Who watches de watchmen?
- Pedro Garbi
- 10 ene 2018
- 2 Min. de lectura

Ente ayer y hoy me llegaron dos noticias terribles.
Por un lado un niño en Alta Gracia se quemó con la plancha porque la niñera lo dejó solo mientras discutía con su novio fuera de la casa. Una situación evitable.
Por otro lado una tragedia. Un bebé de un año y medio falleció hoy por ahogarse en una pileta en la guardería a la que asistía en Anisacate. La noticia estaba ilustrada por una foto de una Pelopincho.
Dolor.
Bronca.
Después miedo.
En noviembre las seños de L nos avisaron que desde el mes de diciembre debían asistir con malla, toalla, protector y muda de ropa porque iban a arrancar con la temporada de pileta. En su momento dudamos, pero decidimos confiar por la buena experiencia de este año. Después nos tranquilizamos al ver que la pileta no le llegaba a la cintura y no estaba llena. Pero L tiene casi cuatro años. Si a al jardín maternal estuviera yendo el loco E, la cosa hubiera sido distinta.
Igualmente el miedo aparece. Porque uno por necesidad (o porque quiere) está dejando a cuidado de otra persona, de un desconocido en muchos casos a lo más preciado que tiene en el mundo. Imagino que cualquier padre o madre de solo pensar en la posibilidad de que a su hijo le suceda algo se angustia al punto de llorar.
La pregunta que nos hacíamos con la Mamá Jefa era ¿Qué haces si te pasa algo así? Por supuesto no tiene respuesta. Cualquier respuesta es válida cuando lo que estas manifestando es tu dolor por que a tu hijo le paso algo o alguien le hizo algo. Y no importa que sea. Puede ser algo súper grabe o algo menor como darle golosinas a escondidas. Cualquiera sea la respuesta como madre o padre es válida, porque alguien en quien confiaste para que proteja a tu hijo de la misma forma o aún más que vos, traiciona esa confianza.

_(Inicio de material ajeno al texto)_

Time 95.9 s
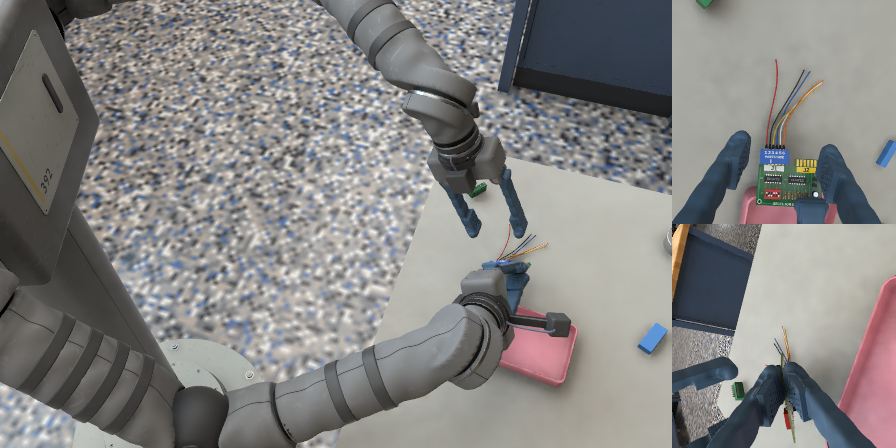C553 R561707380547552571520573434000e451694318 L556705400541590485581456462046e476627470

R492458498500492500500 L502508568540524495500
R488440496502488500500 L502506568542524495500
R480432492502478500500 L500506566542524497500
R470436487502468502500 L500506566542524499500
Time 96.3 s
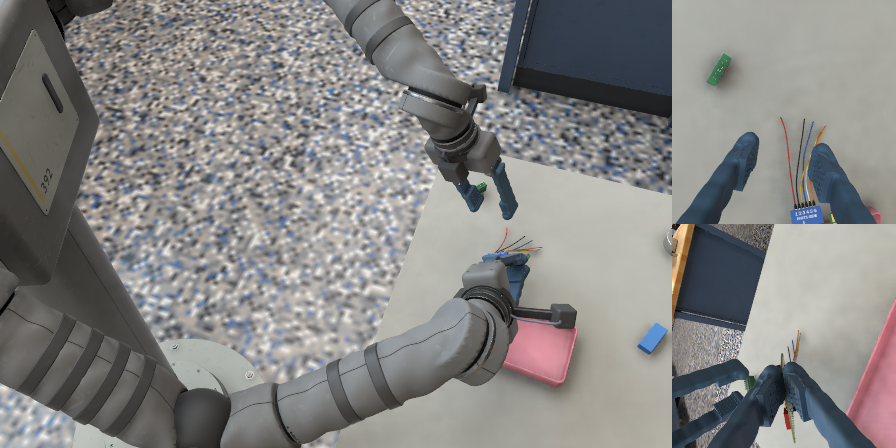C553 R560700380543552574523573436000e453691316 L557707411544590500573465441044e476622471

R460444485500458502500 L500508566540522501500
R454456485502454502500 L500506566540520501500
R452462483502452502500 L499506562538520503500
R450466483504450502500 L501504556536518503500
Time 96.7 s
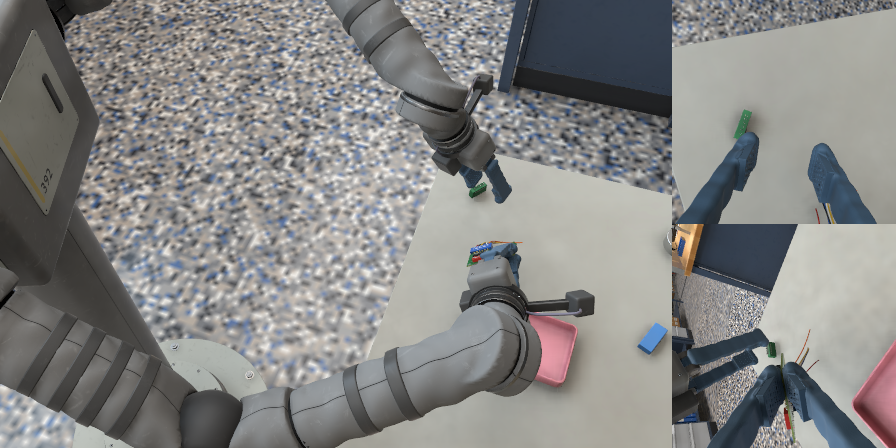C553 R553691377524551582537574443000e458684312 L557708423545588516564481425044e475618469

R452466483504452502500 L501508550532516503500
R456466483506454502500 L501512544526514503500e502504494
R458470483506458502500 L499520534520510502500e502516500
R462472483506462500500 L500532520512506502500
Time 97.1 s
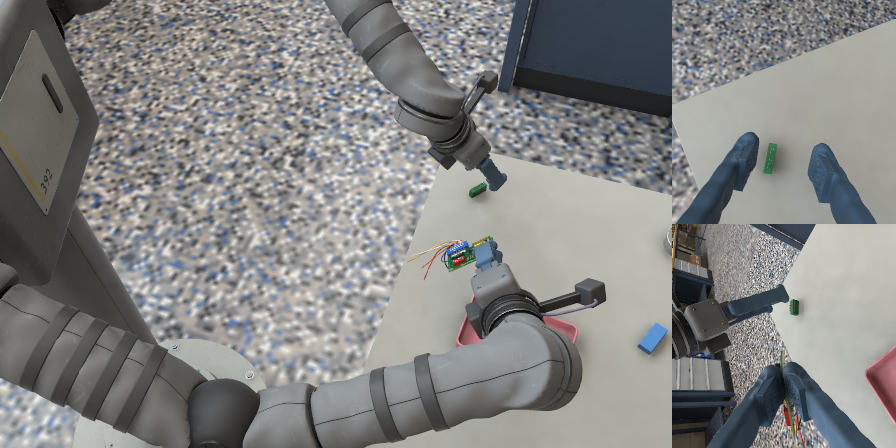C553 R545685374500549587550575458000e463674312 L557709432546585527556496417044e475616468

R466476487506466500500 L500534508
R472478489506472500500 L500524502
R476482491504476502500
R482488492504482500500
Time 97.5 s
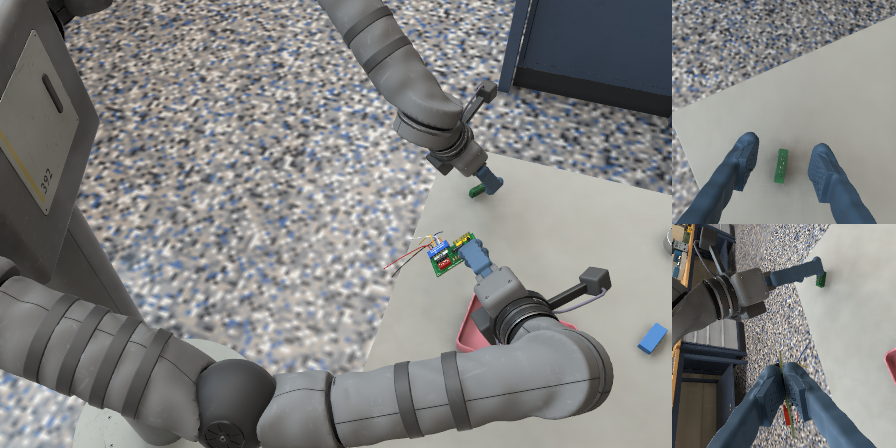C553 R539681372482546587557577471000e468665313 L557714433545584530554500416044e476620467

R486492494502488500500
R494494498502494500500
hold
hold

Es más que evidente que el Estado te fuerza a confiar, ya que busca adelantar el inicio de escolarización de los pibes y no extiende las licencias por paternidad y maternidad. Si bien se pueden lograr avances en este marco como legislación más exigente, como la de la ciudad de Córdoba en donde están prohibidas las piletas en jardines maternales y hay mayor exigencias edilicias y de personal, la verdadera solución sería que el Estado garantice que los niños pasen el mayor tiempo posible en los primeros años de vida con sus padres.
¿Quién vigila a los vigilantes? Se preguntaba Alan Moore en Watchmen. Lo mismo nos preguntamos todos los padres cuando dejamos nuestros hijos a cuidado de otro (con mayor o menor confianza, con mayor o menor remordimiento). Es sin duda una pregunta sin respuesta.